For what it's worth, though, while The Good Boss might not break any molds, de Aranoa's wicked mind keeps us engaged with the story even if its sparks of tension - whether comedic or dramatic - never really fire up in the way we hope they will. The observational, light quality of it exacts its own strange enjoyment that is much more muted in its morbid sense of humor than a lot of comparable black comedies that sometimes just get too absurd or over-the-top. And if de Aranoa is no stylist, he is an excellent actor's director, getting uniformly good performances out of his ensemble, Bardem anchoring the entire affair with his typical, seeming effortlessness.
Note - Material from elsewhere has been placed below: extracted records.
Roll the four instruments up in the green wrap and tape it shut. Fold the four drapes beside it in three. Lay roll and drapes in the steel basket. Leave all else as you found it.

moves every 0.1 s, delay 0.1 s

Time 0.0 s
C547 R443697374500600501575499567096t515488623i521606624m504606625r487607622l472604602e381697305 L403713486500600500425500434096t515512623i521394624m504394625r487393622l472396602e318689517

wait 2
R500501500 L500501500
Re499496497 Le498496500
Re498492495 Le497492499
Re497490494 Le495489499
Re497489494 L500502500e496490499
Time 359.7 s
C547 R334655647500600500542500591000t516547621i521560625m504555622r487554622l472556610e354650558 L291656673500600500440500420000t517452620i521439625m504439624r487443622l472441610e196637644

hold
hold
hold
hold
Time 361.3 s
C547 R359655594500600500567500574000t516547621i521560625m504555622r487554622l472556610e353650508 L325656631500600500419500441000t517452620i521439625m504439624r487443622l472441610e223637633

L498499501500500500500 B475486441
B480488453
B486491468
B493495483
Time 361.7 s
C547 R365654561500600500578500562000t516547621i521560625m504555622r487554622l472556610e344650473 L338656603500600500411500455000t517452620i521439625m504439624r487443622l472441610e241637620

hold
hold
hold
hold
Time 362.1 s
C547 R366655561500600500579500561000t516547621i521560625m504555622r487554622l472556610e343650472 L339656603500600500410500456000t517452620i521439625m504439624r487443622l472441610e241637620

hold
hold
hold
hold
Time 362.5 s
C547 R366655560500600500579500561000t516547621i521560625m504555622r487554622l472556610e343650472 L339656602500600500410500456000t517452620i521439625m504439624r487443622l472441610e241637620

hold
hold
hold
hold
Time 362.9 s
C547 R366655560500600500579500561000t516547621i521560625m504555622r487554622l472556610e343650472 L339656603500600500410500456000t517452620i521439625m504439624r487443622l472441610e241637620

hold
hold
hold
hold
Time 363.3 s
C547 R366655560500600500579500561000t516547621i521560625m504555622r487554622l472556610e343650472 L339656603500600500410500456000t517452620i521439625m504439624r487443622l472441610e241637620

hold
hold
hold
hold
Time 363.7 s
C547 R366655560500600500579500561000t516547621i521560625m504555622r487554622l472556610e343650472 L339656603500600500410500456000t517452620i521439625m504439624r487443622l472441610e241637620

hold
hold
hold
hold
His performance in particular generates such a problematic sense of ambiguity because he manages to make such an identifiably remote and repulsive figure that we all know - the boss who wants his claws in every part of his employees' lives, the entitled rich guy who imagines he's "self-made" - also so identifiably and peculiarly sympathetic in his pathetic vices, the center of a morally vacuous universe that can't help but imply something just as dark and dispirited within ourselves. If such a "blank" man can be a "Good Boss," well, then what does that say about all of us under him, so easily cowed and corralled into putting up with it all?